Merkez Bankası, geçen hafta piyasa şartları izin vermediği halde politika faizinde 25 baz puan, faiz koridorunun üst bandında da 50 baz puan indirime gitti. Üst bandın düşürülmesi ise bankaların maliyetlerini azaltacağı için kredi faizlerinin düşeceği ve bunun vatandaşa olumlu yansıyacağı beklentisi yarattı. Ancak kredi faizlerini bankalar belirliyor. Bankalar bu indirimi kredi faizlerine yansıtmayıp kâr marjlarını yükseltmek yönünde de kullanabilir. Zira 27 Ağustos 2014’te de faizin üst koridorunda 75 baz puan indirim yapılmasına karşın kredi faizlerinde önemli bir değişiklik olmadı. Hatta konut ve ihtiyaç kredileri hariç kredi faizlerinde artış söz konusu. Merkez Bankası verilerine göre 15 Ağustos 2014’te yüzde 13.5 olan ortalama tüketici kredisi faizi 13 Şubat 2015 haftasında yüzde 13.66’ya yükseldi. Ticari kredi faizi yüzde 11.68’den yüzde 12.96’ya, taşıt kredisi faizi yüzde 12.95’ten yüzde 13.1’e çıktı.



Diğer yandan 15 Ağustos 2014’te yüzde 15.08 olan ortalama ihtiyaç kredisi faizi 13 Şubat haftasında yüzde 14.94 olarak belirlendi. Konut kredisi faizi de yüzde 11.06’dan yüzde 10.8’e indi.
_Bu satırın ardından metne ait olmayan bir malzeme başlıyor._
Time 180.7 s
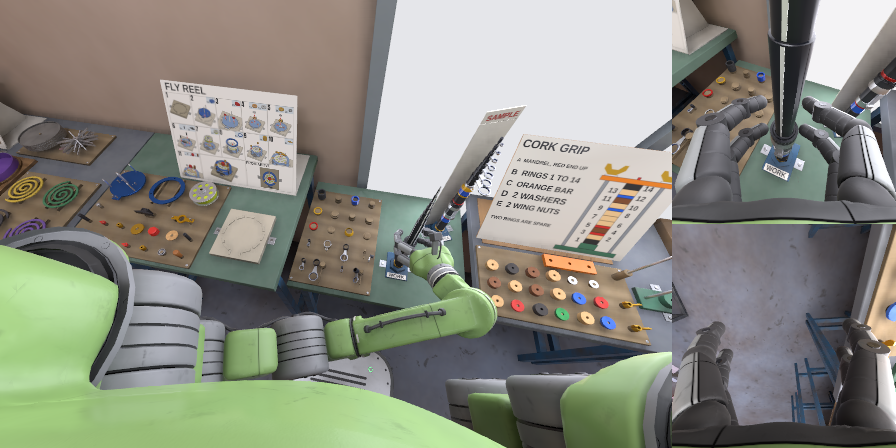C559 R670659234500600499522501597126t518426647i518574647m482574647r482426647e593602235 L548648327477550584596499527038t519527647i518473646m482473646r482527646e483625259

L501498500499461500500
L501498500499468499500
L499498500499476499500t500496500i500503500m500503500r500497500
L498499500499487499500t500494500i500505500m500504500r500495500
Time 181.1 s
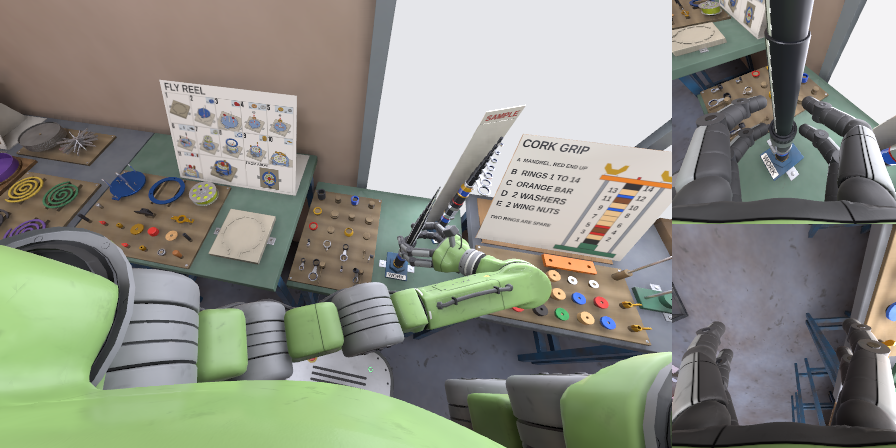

Buna göre faizde 75 baz puan indirim olurken, ihtiyaç kredisi faizindeki düşüş 14 baz puanda, konut kredisi faizindeki düşüş ise 26 baz puanda kaldı.

Merkez Bankası Ağustos 2014’te üst bandı yüzde 12’den 11.25’e, geçen hafta da yüzde 11.25’ten 10.75’e çekmişti. Rakamlara göre bankaların kredi faizleri bu oranın oldukça üzerinde görünüyor. Buna göre de Cumhurbaşkanı Tayyip Erdoğan’ın faiz indiriminde ısrar etmesi aslında faiz lobisi diye şikayet ettiği bankalara yarıyor.
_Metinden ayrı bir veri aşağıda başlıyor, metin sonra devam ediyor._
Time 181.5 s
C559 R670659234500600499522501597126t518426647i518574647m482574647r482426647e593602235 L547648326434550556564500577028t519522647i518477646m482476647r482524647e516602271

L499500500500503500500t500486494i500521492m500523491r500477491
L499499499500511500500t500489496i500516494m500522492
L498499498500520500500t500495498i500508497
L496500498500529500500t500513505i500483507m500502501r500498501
Faiz indiriminin bir yansıması da Merkez Bankası’nın güvenilirliği ile ilgili soru işaretleri oldu. Merkez, indirim kararının ardından ekonomistlerle gerçekleştirdiği toplantıda enflasyonda gıda ve enerji fiyatları kaynaklı artış olabileceği öngördü. Bu da Merkez’in hangi ekonomik gerekçelerle faiz indirimine gittiği konusunda belirsizlik yarattı. Faiz koridorunun üst bandı ayrıca Merkez Bankası Erdem Başçı tarafından emniyet kemeri olarak görülüyordu. ABD’de faiz artışıyla ilgili tartışmaların yükseldiği ve bu nedenle piyasalarda oynaklığın arttığı bir dönemde koridorun üst bandının indirilmesi bu nedenle de endişe kaynağı oldu. Analistler, Merkez’in faiz kararını siyasi baskı nedeniyle aldığı izlenimi yarattığını, bu nedenle yabancı yatırımcının Türkiye’den kaçışının hızlanabileceğini belirtiyor. Geçen hafta açıklanan verilere göre yurtdışında yerleşik kişilerin devlet iç borçlanma senedi (DİBS) portföyü 20 Şubat haftasında bir önceki haftaya göre piyasa fiyatı değişimi ve kur farkından arındırılmış olarak 354.6 milyon dolar azaldı.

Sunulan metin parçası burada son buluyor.